CD44 is commonly used as a cell surface marker of cancer stem-like cells in epithelial tumours, and we have previously demonstrated the existence of two different CD44(high) cancer stem-like cell populations in squamous cell carcinoma, one having undergone epithelial-to-mesenchymal transition and the other maintaining an epithelial phenotype. Alternative splicing of CD44 variant exons generates a great many isoforms, and it is not known which isoforms are expressed on the surface of the two different cancer stem-like cell phenotypes. Here, we demonstrate that cancer stem-like cells with an epithelial phenotype predominantly express isoforms containing the variant exons, whereas the cancer stem-like cells that have undergone an epithelial-to-mesenchymal transition down-regulate these variant isoforms and up-regulate expression of the standard CD44 isoform that contains no variant exons. In addition, we find that enzymatic treatments used to dissociate cells from tissue culture or fresh tumour specimens cause destruction of variant CD44 isoforms at the cell surface whereas expression of the standard CD44 isoform is preserved. This results in enrichment within the CD44(high) population of cancer stem-like cells that have undergone an epithelial-to-mesenchymal transition and depletion from the CD44(high) population of cancer stem-like cells that maintain an epithelial phenotype, and therefore greatly effects the characteristics of any cancer stem-like cell population isolated based on expression of CD44. As well as effecting the CD44(high) population, enzymatic treatment also reduces the percentage of the total epithelial cancer cell population staining CD44-positive, with potential implications for studies that aim to use CD44-positive staining as a prognostic indicator. Analyses of the properties of cancer stem-like cells are largely dependent on the ability to accurately identify and assay these populations. It is therefore critical that consideration be given to use of multiple cancer stem-like cell markers and suitable procedures for cell isolation in order that the correct populations are assayed.

Cancer stem cells in squamous cell carcinoma switch between two distinct phenotypes that are preferentially migratory or proliferative.
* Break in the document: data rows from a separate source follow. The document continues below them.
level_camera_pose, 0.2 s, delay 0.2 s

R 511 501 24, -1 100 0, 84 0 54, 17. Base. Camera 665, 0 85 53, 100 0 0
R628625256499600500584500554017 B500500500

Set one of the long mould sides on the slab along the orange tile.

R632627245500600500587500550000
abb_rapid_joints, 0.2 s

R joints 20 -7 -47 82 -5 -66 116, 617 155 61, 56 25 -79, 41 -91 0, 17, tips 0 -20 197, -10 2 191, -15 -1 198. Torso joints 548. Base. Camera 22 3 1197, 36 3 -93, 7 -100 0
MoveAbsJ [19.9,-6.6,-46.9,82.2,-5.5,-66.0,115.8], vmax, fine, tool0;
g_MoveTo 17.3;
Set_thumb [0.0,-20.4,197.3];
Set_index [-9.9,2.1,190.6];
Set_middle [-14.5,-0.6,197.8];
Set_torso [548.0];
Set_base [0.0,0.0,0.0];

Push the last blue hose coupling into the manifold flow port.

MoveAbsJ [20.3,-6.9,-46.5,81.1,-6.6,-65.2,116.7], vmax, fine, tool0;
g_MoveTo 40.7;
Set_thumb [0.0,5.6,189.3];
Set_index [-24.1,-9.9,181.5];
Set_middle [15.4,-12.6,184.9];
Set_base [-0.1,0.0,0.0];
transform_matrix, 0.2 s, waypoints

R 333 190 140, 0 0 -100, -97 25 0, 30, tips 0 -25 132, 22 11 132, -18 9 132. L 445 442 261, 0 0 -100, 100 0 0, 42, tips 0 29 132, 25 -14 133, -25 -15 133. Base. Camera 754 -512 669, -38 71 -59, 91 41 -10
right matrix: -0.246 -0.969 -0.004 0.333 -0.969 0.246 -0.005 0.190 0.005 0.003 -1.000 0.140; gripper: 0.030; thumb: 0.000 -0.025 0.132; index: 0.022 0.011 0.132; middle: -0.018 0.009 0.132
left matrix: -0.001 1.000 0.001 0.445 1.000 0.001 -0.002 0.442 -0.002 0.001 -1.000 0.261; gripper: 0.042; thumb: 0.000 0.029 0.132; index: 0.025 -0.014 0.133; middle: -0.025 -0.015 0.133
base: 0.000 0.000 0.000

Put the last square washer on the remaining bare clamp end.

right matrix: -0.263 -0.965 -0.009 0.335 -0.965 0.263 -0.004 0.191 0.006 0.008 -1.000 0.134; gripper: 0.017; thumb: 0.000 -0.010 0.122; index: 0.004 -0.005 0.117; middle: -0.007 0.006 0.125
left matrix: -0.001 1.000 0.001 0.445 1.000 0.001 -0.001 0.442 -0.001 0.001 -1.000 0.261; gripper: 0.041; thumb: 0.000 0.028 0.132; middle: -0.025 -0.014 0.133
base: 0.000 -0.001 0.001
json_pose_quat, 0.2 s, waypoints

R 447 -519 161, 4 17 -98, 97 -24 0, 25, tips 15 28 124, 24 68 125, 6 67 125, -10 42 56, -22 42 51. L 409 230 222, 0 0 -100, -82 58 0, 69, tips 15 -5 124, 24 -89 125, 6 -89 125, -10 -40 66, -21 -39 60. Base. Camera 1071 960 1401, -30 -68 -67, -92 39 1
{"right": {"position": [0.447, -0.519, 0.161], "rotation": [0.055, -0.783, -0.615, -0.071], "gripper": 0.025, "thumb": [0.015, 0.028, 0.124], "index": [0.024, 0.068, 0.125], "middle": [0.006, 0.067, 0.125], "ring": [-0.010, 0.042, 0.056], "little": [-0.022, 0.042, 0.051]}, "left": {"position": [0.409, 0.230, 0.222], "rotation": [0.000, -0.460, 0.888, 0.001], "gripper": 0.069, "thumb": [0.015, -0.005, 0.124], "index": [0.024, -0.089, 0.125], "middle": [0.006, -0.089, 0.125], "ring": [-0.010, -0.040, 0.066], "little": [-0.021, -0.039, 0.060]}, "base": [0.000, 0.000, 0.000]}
Epithelial-to-mesenchymal transition (EMT) is an important driver of tumor invasion and metastasis, which causes many cancer deaths. Cancer stem cells (CSC) that maintain and initiate tumors have also been implicated in invasion and metastasis, but whether EMT is an important contributor to CSC function is unclear. In this study, we investigated whether a population of CSCs that have undergone EMT (EMT CSCs) exists in squamous cell carcinoma (SCC). We also determined whether a separate population of CSCs that retain epithelial characteristics (non-EMT CSCs) is also present. Our studies revealed that self-renewing CSCs in SCC include two biologically-distinct phenotypes. One phenotype, termed CD44(high)ESA(high), was proliferative and retained epithelial characteristics (non-EMT CSCs), whereas the other phenotype, termed CD44(high)ESA(low), was migratory and had mesenchymal traits characteristic of EMT CSCs. We found that non-EMT and EMT CSCs could switch their epithelial or mesenchymal traits to reconstitute the cellular heterogeneity which was characteristic of CSCs. However, the ability of EMT CSCs to switch to non-EMT character was restricted to cells that were also ALDH1(+), implying that only ALDH1(+) EMT cells had the ability to seed a new epithelial tumor. Taken together, our findings highlight the identification of two distinct CSC phenotypes and suggest a need to define therapeutic targets that can eradicate both of these variants to achieve effective SCC treatment.